I too didn't have many dates in my late teens/early 20s. I just wasn't popular with men. I had no dates for a seven year stretch from my late teens to early 20s. Not even a prom or homecoming dance date. So I can relate to no serious relationships too. I think those of us who, in what one might call our "formative dating years" didn't date a lot, tend to be a bit more independent (romantically) from the opposite sex. I've said it before and I will say it again, if anything happens to my boyfriend or happens between us, I am done. It took me five of dating years to find my current boyfriend from the end of my last relationship. I like men, always will and it has nothing to do with them. It's that I really don't care to search again (besides, I would always be comparing others to him I think. I can't imagine a better, kinder, smarter, more "has his life together" man who also has so much in common with me that it's like we've always been together).

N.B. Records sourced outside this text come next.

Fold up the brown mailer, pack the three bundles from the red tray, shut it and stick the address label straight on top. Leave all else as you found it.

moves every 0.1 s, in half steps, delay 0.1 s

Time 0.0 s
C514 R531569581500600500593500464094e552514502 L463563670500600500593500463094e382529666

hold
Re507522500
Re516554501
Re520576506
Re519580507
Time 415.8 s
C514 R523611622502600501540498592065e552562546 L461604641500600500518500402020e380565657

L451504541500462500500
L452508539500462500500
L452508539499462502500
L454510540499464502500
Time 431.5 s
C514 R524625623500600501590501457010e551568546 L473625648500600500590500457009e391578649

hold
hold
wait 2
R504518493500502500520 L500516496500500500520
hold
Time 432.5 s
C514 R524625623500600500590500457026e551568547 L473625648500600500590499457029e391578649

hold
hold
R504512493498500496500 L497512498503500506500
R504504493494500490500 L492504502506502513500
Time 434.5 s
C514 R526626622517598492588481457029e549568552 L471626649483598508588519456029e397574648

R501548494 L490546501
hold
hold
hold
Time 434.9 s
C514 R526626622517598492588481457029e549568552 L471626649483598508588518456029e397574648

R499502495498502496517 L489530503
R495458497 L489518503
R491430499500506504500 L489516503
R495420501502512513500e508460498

The notion of having a women and partner to try to tackle the world together sounds like wishful thinking, I just don't see that happening especially in today's dating climate. Women defiantly don't want a man they have to mother or motivate, then want the complete package, a man who is already self motivated and self sufficient.
"Women don't want a man they have to mother or motivate"? What? OP, why would they? What kind of an expectation is that? Why would grown men need or want mothering or motivating? Your observation says a lot more about today's men than today's women. Women have never wanted an adult child, it has nothing to do with "today".
What your comment leads me to conclude, is that there are a lot of guys in their 20's, who are more into video gaming than facing reality, getting jobs, and taking on adult responsibilities. The 20's must be a real washout for women looking to date.
Honestly, just focus on doing what you are doing to make yourself happy. I wouldn't worry about meeting a girl, and let it just happen when it happens. The best relationships are those that happen when you least expect it.
I have taken breaks from dating. I actually didn't talk to a woman for an entire year cause it was drilled nowadays that saying hi to a woman is creepy, asking for her number is creepy, and so on. After that I just didn't bother nor care and didn't approach strangers. To this day, unless there is clear cut interest with a woman, I don't talk to them.
I have taken breaks from dating. I actually didn't talk to a woman for an entire year cause it was drilled nowadays that saying hi to a woman is creepy, asking for her number is creepy, and so on. After that I just didn't bother nor care and didn't approach strangers. To this day, unless there is clear cut interest with a woman, I don't talk to them.
I honestly believe I remember reading some of your posts saying the exact same thing on a different thread in this same relationship forum..
1. The masturbation thing probably isn't for this forum.
2. Of course women don't want to mother grown men. Do you want to have to father a grown woman? Drag her through everything, make appointments for her and remind her of them, give her an allowance and budget it for her, remind her when to wash the dishes, get her up in the morning because she needs to get ready for work...? Fight her battles for her, speak on her behalf to friends and the boss? That's sort of an odd complaint, TBH. Adults do want other adults. Women work hard, we have hobbies, we have lives going on. Who has time to "motivate" a grown man to do the basics?